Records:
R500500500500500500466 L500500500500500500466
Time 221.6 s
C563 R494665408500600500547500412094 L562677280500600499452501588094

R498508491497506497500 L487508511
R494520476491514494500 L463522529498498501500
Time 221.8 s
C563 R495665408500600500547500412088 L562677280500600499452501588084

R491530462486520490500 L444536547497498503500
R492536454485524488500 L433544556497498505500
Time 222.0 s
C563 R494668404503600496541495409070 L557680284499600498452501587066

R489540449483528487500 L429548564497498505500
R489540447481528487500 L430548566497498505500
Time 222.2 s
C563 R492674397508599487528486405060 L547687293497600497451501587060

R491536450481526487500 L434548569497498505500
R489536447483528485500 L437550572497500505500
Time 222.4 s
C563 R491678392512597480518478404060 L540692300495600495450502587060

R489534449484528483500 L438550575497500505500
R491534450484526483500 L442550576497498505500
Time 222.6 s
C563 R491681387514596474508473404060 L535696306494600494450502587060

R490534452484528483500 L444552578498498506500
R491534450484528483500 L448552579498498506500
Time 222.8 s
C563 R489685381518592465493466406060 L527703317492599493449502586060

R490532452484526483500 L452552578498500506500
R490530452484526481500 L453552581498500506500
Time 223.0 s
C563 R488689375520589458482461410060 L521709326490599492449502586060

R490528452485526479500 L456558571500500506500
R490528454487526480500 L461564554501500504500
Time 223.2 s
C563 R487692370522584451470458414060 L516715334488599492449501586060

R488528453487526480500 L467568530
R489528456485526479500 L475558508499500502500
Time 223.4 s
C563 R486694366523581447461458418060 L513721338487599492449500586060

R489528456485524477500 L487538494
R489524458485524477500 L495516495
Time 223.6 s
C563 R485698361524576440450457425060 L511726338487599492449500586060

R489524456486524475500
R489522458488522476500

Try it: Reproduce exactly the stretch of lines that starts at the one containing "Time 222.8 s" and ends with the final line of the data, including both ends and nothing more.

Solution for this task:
Time 222.8 s
C563 R489685381518592465493466406060 L527703317492599493449502586060

R490532452484526483500 L452552578498500506500
R490530452484526481500 L453552581498500506500
Time 223.0 s
C563 R488689375520589458482461410060 L521709326490599492449502586060

R490528452485526479500 L456558571500500506500
R490528454487526480500 L461564554501500504500
Time 223.2 s
C563 R487692370522584451470458414060 L516715334488599492449501586060

R488528453487526480500 L467568530
R489528456485526479500 L475558508499500502500
Time 223.4 s
C563 R486694366523581447461458418060 L513721338487599492449500586060

R489528456485524477500 L487538494
R489524458485524477500 L495516495
Time 223.6 s
C563 R485698361524576440450457425060 L511726338487599492449500586060

R489524456486524475500
R489522458488522476500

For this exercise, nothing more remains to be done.